Background: Macrophage apoptosis is a critical process in the formation of necrotic cores in vulnerable atherosclerotic plaques. In vitro and in vivo data suggest that macrophage apoptosis in advanced atheromata may be triggered by a combination of endoplasmic reticulum stress and engagement of the type A scavenger receptor, which together induce death through a rise in cytosolic calcium and activation of toll-like receptor-4.

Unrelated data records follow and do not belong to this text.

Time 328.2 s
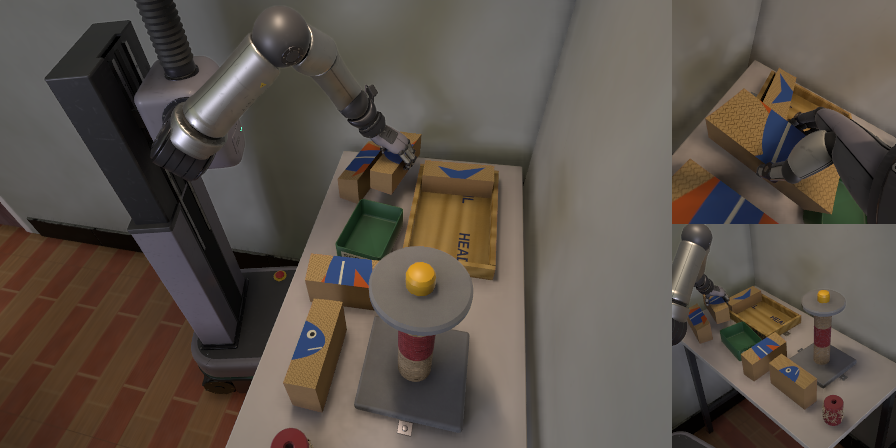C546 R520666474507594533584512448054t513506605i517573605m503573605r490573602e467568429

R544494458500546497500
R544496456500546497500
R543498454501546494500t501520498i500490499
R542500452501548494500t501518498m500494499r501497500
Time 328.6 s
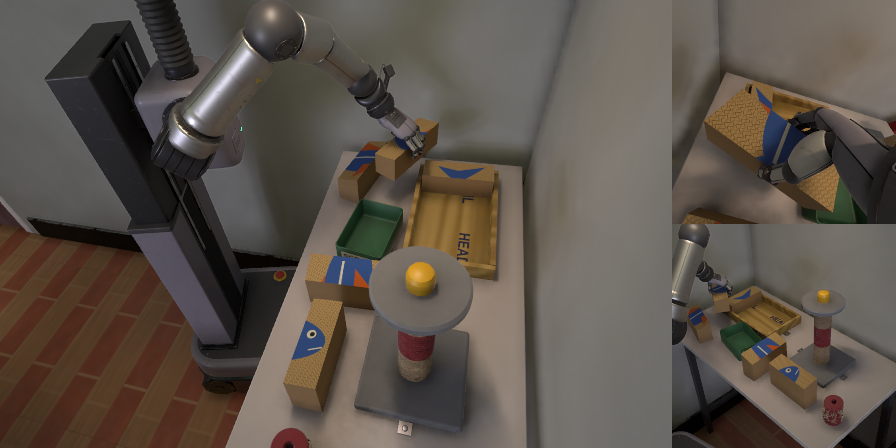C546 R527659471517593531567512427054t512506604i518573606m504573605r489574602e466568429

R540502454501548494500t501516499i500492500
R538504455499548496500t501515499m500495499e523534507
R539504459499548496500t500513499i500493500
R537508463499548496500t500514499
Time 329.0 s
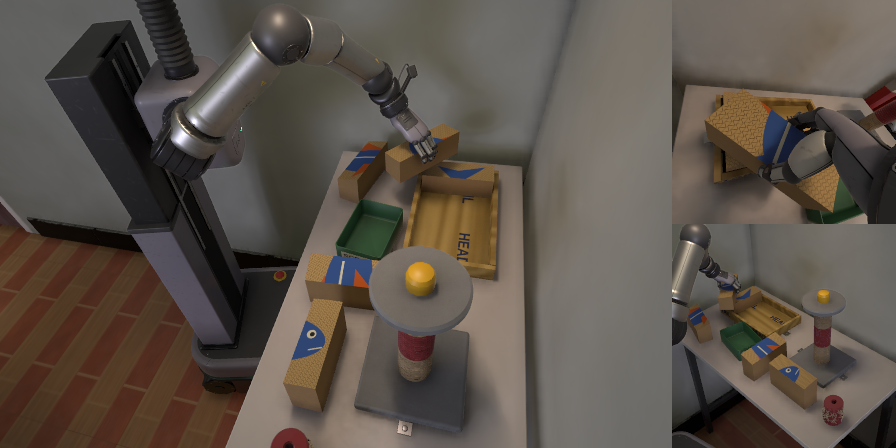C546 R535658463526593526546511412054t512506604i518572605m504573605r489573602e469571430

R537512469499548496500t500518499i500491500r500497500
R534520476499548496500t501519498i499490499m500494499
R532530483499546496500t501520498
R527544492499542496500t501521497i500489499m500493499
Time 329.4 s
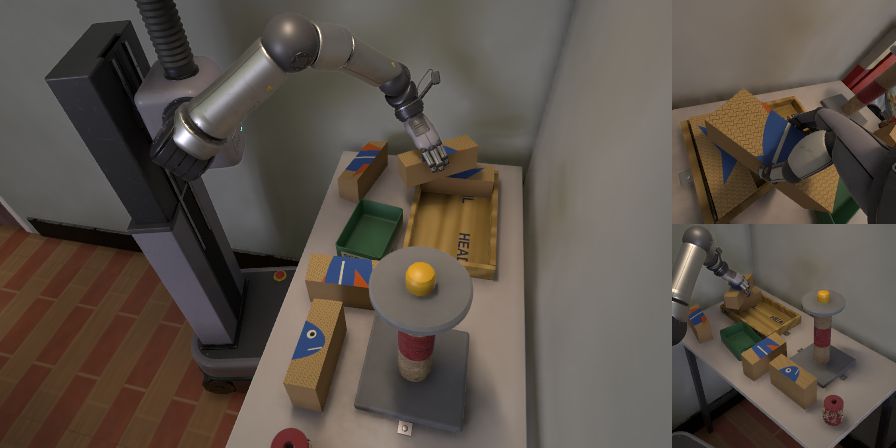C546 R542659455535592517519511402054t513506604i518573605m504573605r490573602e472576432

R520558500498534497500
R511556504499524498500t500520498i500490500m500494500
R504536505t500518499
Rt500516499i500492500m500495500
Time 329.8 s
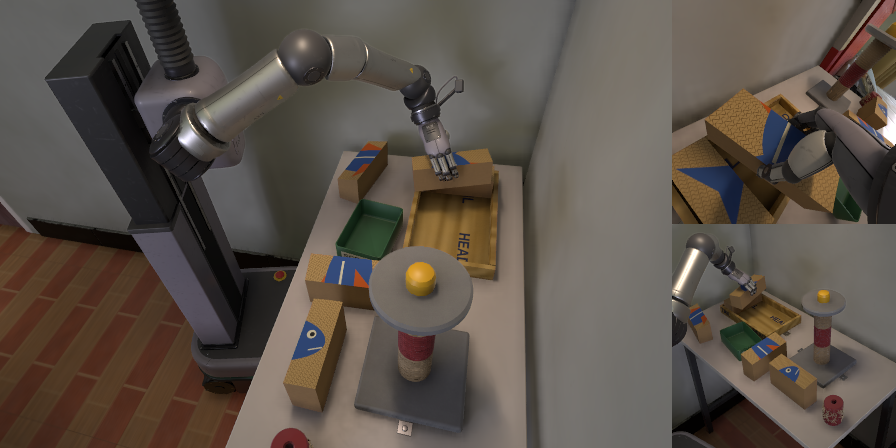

Methods and results: Using both primary peritoneal macrophages and studies in advanced atheromata in vivo, we introduce signal transducer and activator of transcription-1 (STAT1) as a critical and necessary component of endoplasmic reticulum stress/type A scavenger receptor-induced macrophage apoptosis. We show that STAT1 is serine phosphorylated in macrophages subjected to type A scavenger receptor ligands and endoplasmic reticulum stress in a manner requiring cytosolic calcium, calcium/calmodulin-dependent protein kinase II, and toll-like receptor-4. Remarkably, apoptosis was inhibited by approximately 80% to 90% (P<0.05) by STAT1 deficiency or calcium/calmodulin-dependent protein kinase II inhibition. In vivo, nuclear Ser-P-STAT1 was found in macrophage-rich regions of advanced murine and human atheromata. Most important, macrophage apoptosis was decreased by 61% (P=0.034) and plaque necrosis by 34% (P=0.02) in the plaques of fat-fed low density lipoprotein receptor null Ldlr-/- mice transplanted with Stat1-/- bone marrow.
Conclusions: STAT1 is critical for endoplasmic reticulum stress/type A scavenger receptor-induced apoptosis in primary tissue macrophages and in macrophage apoptosis in advanced atheromata. These findings suggest a potentially important role for STAT1-mediated macrophage apoptosis in atherosclerotic plaque progression.